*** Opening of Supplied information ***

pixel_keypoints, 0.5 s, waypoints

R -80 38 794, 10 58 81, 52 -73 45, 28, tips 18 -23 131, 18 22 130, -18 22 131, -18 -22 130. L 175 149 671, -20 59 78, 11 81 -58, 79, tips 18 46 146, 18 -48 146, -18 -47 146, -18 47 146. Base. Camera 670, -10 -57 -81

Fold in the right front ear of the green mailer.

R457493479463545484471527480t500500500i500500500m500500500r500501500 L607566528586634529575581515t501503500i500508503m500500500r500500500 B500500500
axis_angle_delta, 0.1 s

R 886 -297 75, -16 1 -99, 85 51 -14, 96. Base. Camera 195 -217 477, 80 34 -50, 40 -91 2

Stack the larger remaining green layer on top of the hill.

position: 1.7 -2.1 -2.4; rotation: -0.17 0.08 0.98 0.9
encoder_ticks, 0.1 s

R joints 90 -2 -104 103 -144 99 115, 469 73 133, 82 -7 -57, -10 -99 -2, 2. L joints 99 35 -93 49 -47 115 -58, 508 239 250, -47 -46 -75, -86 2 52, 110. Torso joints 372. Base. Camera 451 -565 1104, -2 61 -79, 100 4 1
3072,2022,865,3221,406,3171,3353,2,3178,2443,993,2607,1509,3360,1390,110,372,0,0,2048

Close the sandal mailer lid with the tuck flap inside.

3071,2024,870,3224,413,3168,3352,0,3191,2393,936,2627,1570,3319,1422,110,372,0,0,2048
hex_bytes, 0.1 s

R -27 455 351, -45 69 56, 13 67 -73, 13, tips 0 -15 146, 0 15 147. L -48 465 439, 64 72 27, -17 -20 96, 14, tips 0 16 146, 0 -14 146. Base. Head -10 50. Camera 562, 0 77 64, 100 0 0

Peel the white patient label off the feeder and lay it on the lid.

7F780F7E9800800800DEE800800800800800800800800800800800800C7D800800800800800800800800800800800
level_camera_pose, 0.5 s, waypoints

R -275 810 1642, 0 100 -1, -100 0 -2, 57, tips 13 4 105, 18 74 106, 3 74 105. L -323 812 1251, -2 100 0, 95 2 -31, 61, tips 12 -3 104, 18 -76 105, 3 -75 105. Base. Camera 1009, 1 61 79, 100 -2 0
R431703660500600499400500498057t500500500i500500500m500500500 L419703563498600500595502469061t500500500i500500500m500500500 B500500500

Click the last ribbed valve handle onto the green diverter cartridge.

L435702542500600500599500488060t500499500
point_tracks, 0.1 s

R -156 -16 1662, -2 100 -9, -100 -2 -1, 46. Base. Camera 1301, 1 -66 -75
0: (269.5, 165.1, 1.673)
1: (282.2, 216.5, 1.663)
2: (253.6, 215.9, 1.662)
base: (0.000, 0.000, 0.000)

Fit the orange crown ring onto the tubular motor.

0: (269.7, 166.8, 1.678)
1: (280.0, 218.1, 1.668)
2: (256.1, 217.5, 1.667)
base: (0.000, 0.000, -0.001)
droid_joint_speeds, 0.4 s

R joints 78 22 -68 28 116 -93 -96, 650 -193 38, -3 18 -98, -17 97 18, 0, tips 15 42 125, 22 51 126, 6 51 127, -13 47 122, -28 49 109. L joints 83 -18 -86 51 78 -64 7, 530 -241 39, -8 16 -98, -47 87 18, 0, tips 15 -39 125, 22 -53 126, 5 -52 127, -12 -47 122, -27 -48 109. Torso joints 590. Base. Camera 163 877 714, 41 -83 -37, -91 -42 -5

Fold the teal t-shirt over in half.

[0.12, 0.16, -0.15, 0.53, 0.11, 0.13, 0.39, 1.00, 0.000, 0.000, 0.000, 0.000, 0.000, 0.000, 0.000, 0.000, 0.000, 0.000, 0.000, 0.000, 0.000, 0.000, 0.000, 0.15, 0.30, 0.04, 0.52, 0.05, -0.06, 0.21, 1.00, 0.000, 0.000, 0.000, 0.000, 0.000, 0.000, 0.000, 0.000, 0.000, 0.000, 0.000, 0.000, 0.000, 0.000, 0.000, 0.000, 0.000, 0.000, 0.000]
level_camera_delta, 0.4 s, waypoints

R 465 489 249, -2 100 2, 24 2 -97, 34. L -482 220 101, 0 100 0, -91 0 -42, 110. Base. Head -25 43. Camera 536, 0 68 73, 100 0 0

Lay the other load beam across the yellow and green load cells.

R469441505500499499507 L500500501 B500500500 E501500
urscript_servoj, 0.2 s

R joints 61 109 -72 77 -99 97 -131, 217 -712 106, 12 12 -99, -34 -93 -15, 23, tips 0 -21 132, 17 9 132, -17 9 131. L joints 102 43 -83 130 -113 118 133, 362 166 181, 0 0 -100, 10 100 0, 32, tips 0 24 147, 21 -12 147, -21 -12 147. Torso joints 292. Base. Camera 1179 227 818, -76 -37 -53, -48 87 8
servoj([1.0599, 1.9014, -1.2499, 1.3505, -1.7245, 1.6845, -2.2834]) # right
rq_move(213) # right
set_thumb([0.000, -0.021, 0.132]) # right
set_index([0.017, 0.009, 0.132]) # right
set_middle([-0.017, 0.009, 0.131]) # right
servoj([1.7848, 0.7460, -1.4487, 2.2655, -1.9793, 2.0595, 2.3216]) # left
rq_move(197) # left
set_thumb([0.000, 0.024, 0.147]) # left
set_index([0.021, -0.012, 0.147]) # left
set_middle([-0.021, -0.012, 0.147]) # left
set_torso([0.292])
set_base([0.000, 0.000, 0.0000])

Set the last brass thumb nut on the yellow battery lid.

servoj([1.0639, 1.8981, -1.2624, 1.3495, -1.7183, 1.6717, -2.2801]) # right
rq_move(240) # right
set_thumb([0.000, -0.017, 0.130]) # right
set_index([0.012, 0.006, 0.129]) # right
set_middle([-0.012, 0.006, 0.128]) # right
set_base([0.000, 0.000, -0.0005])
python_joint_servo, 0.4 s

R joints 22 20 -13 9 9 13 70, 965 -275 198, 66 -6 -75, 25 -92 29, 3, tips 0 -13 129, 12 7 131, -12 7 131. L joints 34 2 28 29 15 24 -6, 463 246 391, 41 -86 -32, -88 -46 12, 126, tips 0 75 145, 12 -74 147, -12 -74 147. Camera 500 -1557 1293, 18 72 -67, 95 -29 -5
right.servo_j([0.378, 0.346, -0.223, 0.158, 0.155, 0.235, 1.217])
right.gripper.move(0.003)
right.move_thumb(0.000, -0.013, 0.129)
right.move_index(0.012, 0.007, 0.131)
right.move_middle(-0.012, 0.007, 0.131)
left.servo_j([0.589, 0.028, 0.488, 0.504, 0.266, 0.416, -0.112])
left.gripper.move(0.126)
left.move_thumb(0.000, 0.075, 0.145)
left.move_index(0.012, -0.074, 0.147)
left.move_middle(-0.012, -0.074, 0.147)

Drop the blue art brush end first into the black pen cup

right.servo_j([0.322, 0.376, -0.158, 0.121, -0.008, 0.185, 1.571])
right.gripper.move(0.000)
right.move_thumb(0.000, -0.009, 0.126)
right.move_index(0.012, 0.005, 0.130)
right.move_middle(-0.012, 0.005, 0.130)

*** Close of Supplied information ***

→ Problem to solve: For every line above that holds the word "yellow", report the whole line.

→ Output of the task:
Lay the other load beam across the yellow and green load cells.
Set the last brass thumb nut on the yellow battery lid.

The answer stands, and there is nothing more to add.